Existe ainda um contingente enorme de antipetistas que não pode ser confundidos com fascistas. Motivos variados se misturam para levá-los à desilução com o PT. Tem aqueles que assumiram o antipetismo pela rejeição aos casos de corrupção envolvendo figuras importantes do partido. Decepções em massa, nesse grupo, nasceram da convicção de que o PT traiu sua origem de combate justamente a “tudo aquilo que estava aí”. Espelham, década e meia depois, aqueles que, agora fascinados pelo “antissistema”, optam por Bolsonaro, ainda que Bolsonaro de antissistema só tenha o discurso e a maquiagem.

Feitas todas essas separações, é preciso reconhecer que a principal força eleitoral bolsonarista deriva da virulenta crise econômica que se instalou há quatro anos, mas já era chocada desde a passagem da presidência de Lula para Dilma Rousseff em 2010. Como estudos científicos de cruzamento de dados estão apontando, o apoio a Bolsonaro não veio principalmente das áreas mais violentas, em que o brado de lei e ordem do capitão poderia ecoar mais forte, nem da rejeição à corrupção (ver a propósito, artigo do economista Claudio Ferraz, no Nexo, em http://bit.ly/2EKaj8Z).

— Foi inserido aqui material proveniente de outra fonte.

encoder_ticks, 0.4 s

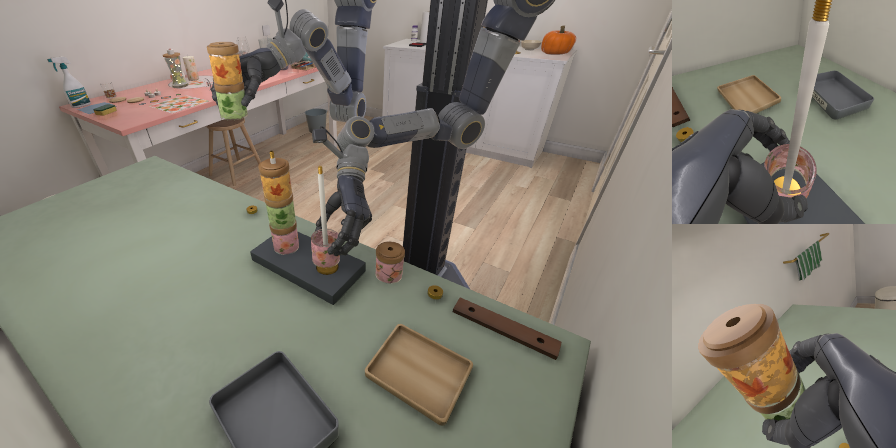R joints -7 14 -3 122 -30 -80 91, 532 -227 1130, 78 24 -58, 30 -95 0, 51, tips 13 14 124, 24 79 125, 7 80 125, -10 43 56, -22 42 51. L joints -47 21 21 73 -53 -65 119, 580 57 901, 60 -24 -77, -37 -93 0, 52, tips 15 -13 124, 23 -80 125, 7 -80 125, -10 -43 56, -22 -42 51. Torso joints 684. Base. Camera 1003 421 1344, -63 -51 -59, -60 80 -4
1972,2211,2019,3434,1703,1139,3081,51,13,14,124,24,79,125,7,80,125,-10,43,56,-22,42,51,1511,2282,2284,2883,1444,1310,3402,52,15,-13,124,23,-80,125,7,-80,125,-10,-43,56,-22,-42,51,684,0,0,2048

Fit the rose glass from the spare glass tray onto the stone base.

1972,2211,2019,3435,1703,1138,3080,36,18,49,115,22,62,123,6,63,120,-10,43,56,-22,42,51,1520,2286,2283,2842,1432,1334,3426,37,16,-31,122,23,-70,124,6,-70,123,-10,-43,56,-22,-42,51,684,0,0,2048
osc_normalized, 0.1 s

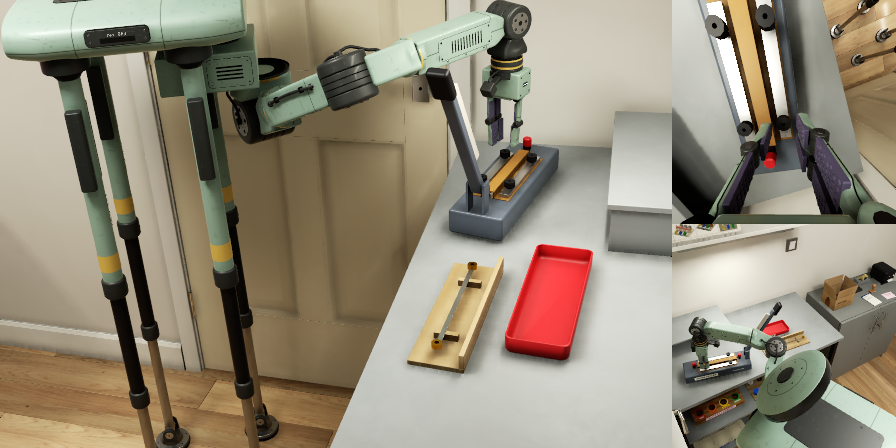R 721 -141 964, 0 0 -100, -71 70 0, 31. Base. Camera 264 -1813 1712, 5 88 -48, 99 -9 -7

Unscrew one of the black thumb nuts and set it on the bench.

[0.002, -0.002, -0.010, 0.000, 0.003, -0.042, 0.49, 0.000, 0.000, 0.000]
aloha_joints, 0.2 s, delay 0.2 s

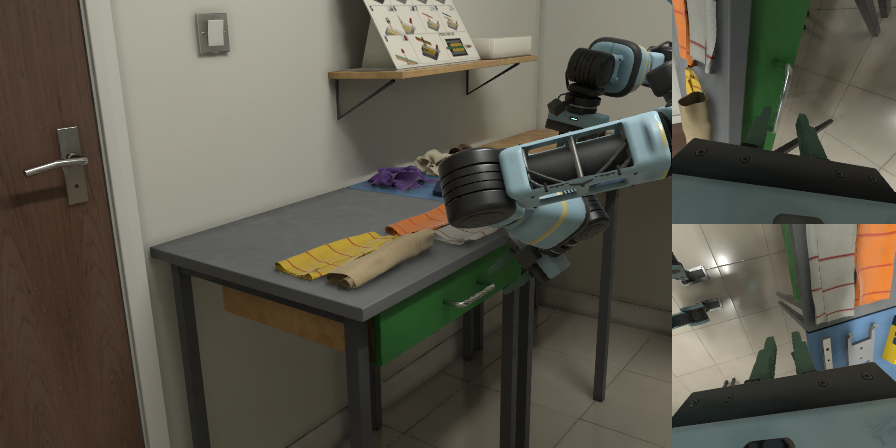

Isso tudo forma um caldo de cultura, mas, replicando, naturalmente com características próprias, fenômeno já visto na eleição de Donald Trump, no Brexit e em países acossados por fechamento de canais de acesso ao bem-estar social, esta é a eleição do desalento. É só se colocar por um minuto no lugar dos desalentados e fazer um cálculo simples para entender o ponto.

Não são apenas os 12 milhões de desempregados que se sentem traídos em suas esperanças. Se considerarmos o tamanho médio da família nuclear brasileira, são cerca de 50 milhões de pessoas afetadas por uma vida deteriorada, na quais eventuais conquistas materiais anteriores — a escola particular dos filhos, o carro da família, a faculdade e até a casa própria — vão escorrendo pelos dedos. E nem estão sendo considerandos os 30 milhões de trabalhadores subutilizados — um total de 120 milhões de afetados.

Dá para imaginar a degradação pessoal e familiar de quem não só perde renda, patrimônio e conforto, mas também conhecimento e qualificação, sem falar na auto-estima, ainda mais quando se sabe que um em cada quatro desses cidadãos não conseguem se colocar no mercado regular de trabalho há pelo menos dois anos? Precisa desenhar mais para entender que, para esses e para os que temem cair nesse poço, “isso que está aí” deu errado? E que, portanto, vale a pena experimentar, sob qualquer pretexto, qualquer outra coisa que se apresente radicalmente do contra.